BlockBeats news, March 4: Google has released the preview version of Gemini 3.1 Flash-Lite, positioned as the fastest and most cost-effective model in the Gemini 3 series. Built on the Gemini 3 Pro architecture, it employs a Mixture of Experts (MoE) design that activates only a subset of parameters to reduce inference costs. API pricing is set at $0.25 per million input tokens and $1.50 per million output tokens, approximately one-eighth of Gemini 3.1 Pro’s pricing ($2/$18).

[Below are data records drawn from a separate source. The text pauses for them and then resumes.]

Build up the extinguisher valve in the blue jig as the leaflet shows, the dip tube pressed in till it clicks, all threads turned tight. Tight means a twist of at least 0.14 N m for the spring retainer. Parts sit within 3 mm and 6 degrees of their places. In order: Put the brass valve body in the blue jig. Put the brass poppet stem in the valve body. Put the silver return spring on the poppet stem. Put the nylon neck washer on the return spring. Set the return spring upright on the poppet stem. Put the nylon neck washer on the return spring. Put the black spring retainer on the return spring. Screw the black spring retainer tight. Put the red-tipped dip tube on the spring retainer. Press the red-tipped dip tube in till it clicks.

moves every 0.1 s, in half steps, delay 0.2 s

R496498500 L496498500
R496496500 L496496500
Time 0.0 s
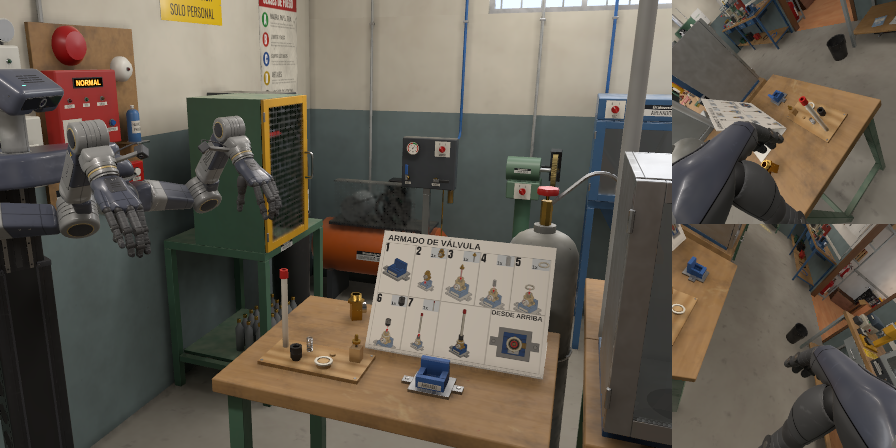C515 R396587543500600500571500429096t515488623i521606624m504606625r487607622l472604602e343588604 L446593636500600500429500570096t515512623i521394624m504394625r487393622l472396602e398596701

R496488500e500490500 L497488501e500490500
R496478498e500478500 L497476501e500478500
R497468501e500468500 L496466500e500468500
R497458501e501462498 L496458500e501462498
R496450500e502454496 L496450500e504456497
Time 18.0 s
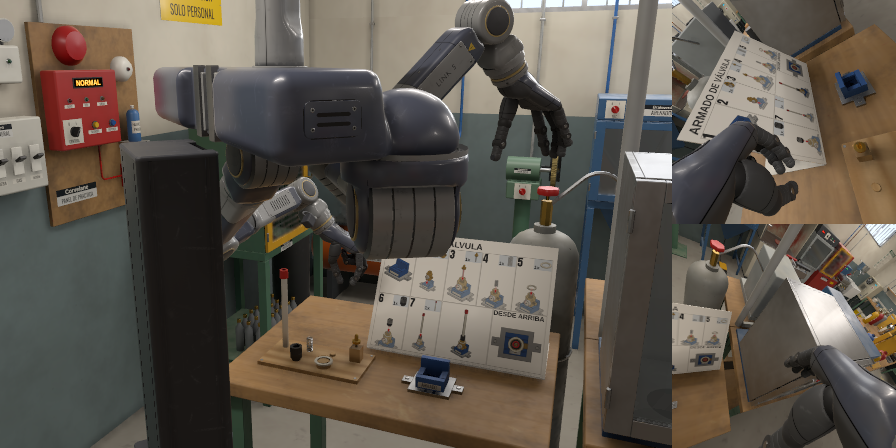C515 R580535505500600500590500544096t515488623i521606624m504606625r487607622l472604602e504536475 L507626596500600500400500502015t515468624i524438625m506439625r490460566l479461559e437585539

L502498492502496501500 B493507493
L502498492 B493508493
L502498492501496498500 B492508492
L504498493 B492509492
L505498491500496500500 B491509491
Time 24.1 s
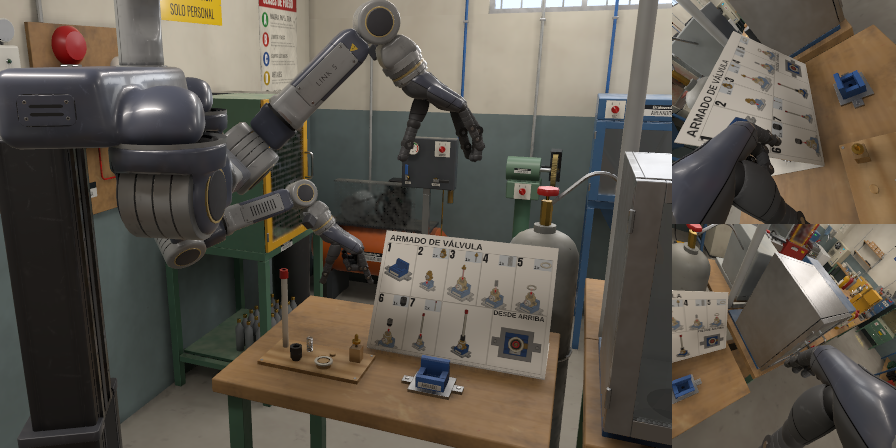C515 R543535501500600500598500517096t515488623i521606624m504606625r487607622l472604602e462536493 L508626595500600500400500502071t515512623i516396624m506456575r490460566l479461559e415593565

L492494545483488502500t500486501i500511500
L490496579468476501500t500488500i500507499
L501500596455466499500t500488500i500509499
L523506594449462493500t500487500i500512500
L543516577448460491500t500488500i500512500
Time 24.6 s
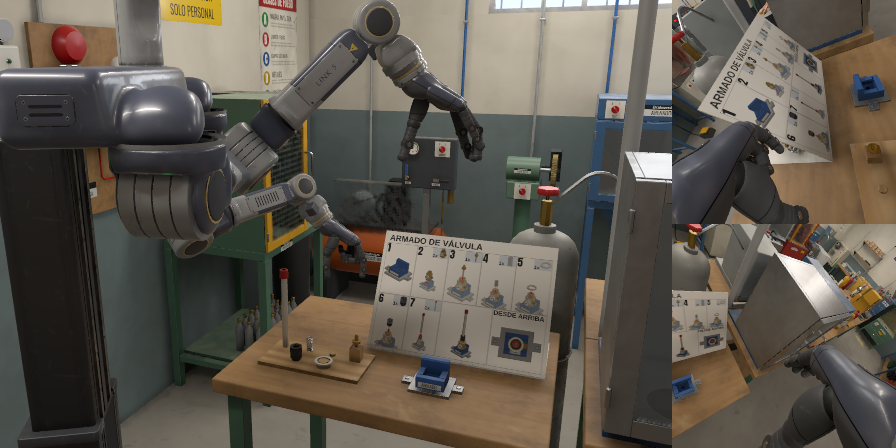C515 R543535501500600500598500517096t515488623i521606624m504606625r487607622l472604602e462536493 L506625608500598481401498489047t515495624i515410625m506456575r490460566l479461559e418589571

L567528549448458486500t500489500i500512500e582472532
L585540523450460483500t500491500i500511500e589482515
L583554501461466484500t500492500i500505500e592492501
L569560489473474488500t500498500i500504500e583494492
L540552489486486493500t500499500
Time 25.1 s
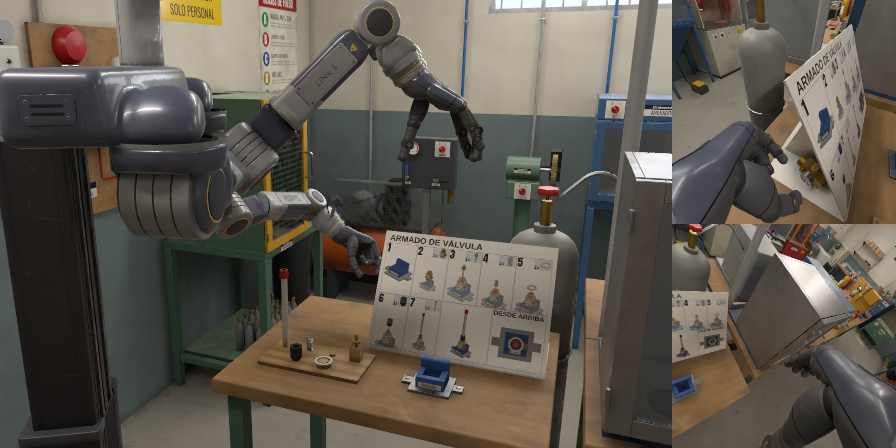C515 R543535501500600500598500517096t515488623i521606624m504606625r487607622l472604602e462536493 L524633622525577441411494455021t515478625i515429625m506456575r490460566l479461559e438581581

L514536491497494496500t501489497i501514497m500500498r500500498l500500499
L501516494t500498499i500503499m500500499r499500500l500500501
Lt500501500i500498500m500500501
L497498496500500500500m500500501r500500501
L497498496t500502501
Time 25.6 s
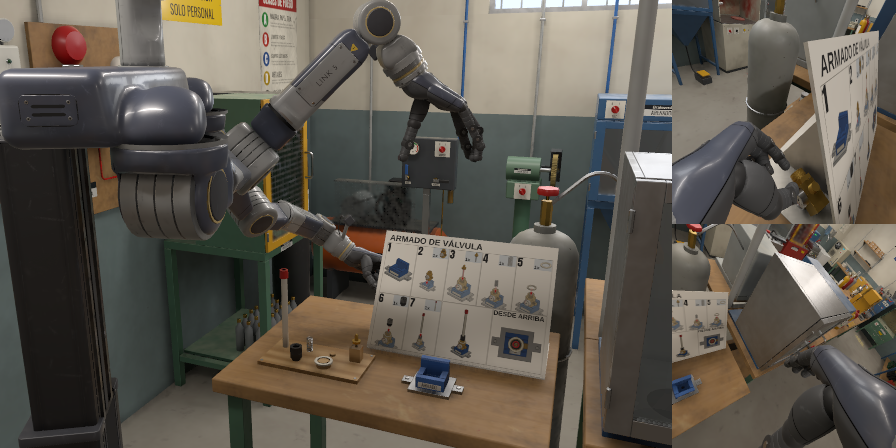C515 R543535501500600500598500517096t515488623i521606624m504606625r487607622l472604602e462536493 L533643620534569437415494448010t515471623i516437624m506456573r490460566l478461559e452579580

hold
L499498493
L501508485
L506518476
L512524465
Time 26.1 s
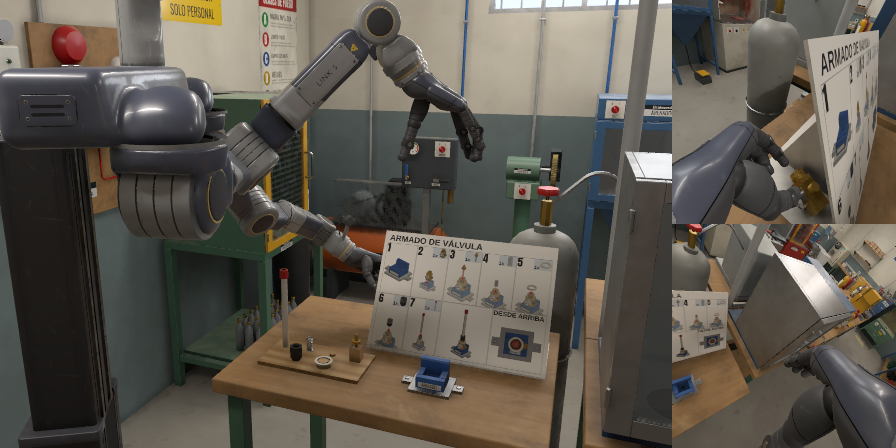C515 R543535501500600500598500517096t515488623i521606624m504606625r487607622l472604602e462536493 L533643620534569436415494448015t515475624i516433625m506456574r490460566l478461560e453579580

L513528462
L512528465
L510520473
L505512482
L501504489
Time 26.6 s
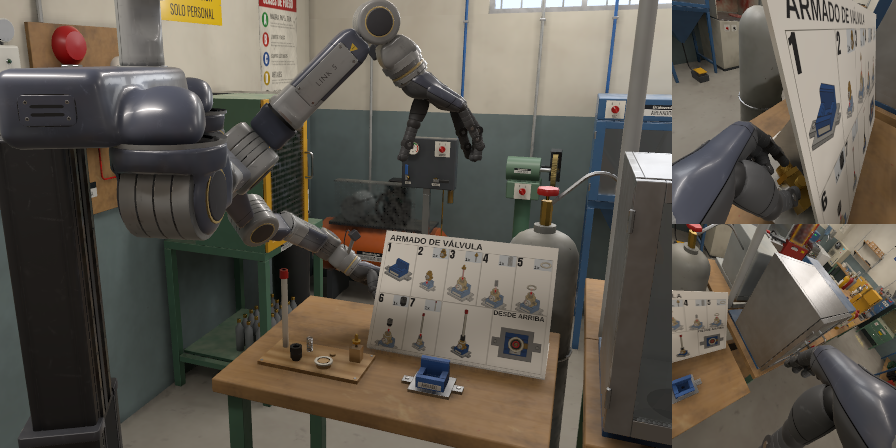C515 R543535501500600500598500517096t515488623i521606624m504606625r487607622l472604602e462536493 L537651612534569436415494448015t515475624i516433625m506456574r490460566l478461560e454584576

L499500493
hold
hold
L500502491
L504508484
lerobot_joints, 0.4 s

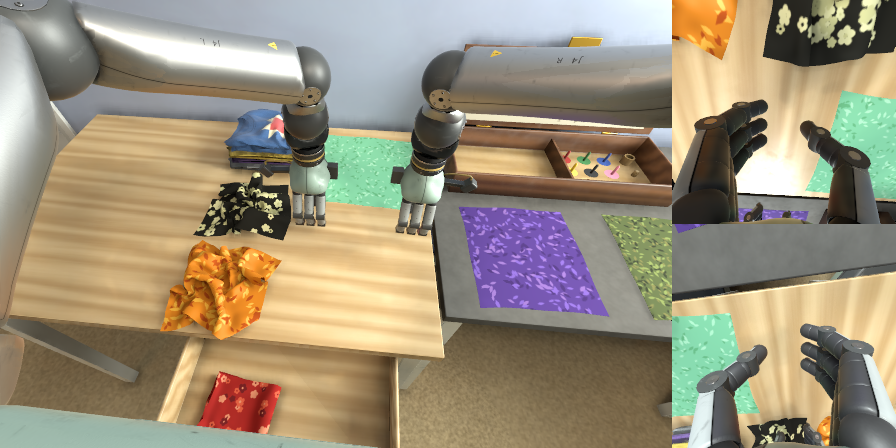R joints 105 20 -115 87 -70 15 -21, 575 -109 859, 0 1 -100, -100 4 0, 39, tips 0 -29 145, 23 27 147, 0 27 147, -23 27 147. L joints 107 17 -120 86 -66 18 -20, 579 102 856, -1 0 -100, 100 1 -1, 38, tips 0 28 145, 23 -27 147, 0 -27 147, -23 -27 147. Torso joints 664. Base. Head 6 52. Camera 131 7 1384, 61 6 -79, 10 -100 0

In terms of performance, compared to Gemini 2.5 Flash, the first token latency is reduced by 2.5 times, output speed increases by 45%, reaching 363 tokens per second. It supports up to 1 million tokens for input and 64,000 tokens for output, accepting text, images, audio, and video inputs. In 11 internal benchmark tests, Flash-Lite outperforms GPT-5 mini and Claude 4.5 Haiku in 6 of them, achieving 86.9% on GPQA Diamond (doctor-level scientific QA), 76.8% on MMMU-Pro (multimodal reasoning), and 72.0% on LiveCodeBench (code generation).
The model includes an adjustable "thinking level" that allows developers to control the depth of inference in AI Studio and Vertex AI, balancing quality and cost in high-frequency scenarios. Preview access is currently available via the Gemini API (Google AI Studio) and Vertex AI.